It's November and I'm thinking of a half-eaten box of muesli from February. Bought from a fancy organic store, I stuffed it between three packets of chips in the metal cupboard of my PG room. It was supposed to be my midnight healthy-snack. I had it twice, or thrice I think. And then a pandemic happened. I returned to that room four months later only to pack-up, throw away all the half-eaten food and leave.
For what it's worth, I really did believe that I could be a person who eats muesli at midnight. A person who believes that muesli must always be accompanied by tea. A person who believes that it is a hundred percent okay to eat breakfast food at 2 AM.
For what it's worth, I did believe in things, quite strongly.
There is a phrase that goes, “there are no atheists in foxholes.” It tries to imply that in extreme crisis, war, overwhelming situations — there are no atheists, everyone believes in God.
It is possibly true that when presented with the unimaginable, we tend to go soft on our rational muscles. We lean on to some Big Idea that is perhaps governing us from the sky, or below the earth — wherever you think your God lives. It is the most natural of instincts.
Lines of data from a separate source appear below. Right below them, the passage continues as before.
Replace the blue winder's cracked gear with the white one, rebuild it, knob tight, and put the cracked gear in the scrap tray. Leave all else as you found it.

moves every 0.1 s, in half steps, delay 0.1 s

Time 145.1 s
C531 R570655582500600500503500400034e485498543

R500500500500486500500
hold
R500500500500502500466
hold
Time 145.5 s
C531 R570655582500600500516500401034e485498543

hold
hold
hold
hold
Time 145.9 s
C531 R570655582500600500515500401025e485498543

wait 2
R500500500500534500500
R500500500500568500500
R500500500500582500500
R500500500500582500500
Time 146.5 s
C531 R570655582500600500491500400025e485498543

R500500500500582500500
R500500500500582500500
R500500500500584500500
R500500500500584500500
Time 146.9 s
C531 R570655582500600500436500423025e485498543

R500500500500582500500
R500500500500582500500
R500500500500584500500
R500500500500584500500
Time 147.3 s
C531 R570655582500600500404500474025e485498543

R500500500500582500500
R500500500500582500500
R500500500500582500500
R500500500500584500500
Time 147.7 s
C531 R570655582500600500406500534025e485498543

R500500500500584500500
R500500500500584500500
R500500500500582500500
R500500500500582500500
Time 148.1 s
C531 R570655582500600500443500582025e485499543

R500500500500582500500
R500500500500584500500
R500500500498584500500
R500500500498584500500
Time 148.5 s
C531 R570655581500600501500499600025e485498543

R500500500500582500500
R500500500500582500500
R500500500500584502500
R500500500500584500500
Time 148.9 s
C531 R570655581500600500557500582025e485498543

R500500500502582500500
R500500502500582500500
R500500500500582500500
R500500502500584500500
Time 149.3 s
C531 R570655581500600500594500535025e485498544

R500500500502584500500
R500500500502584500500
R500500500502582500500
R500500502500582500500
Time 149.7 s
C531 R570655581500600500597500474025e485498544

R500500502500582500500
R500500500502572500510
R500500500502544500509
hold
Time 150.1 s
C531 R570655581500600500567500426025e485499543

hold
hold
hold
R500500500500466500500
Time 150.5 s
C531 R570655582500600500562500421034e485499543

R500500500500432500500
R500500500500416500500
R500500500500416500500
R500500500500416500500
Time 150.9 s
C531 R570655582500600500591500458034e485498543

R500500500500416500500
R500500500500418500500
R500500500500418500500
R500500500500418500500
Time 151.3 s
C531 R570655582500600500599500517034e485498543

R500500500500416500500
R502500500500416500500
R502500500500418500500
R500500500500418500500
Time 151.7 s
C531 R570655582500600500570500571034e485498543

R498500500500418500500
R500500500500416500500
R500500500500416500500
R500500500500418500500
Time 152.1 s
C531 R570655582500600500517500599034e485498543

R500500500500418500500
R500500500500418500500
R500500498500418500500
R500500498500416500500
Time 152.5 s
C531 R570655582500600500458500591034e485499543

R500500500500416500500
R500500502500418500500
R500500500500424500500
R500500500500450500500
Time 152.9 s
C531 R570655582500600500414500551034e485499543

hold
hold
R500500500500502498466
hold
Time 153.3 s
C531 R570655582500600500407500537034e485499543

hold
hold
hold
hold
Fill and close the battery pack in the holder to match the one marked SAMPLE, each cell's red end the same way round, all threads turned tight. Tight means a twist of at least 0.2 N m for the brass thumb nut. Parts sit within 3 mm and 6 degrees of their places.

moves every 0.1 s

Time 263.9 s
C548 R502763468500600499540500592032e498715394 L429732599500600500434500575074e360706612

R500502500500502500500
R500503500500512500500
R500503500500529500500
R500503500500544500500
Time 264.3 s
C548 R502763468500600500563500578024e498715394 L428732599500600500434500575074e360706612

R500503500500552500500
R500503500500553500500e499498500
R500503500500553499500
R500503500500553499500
Joan Didion writes, “Of course we would all like to "believe" in something, like to assuage our private guilts in public causes like to lose our tiresome selves; like, perhaps, to transform the white flag of defeat at home into the brave white banner of battle away from home. And of course, it is all right to do that; that is how, immemorially, things have gotten done. But I think it is all right only so long as we do not delude ourselves about what we are doing, and why.”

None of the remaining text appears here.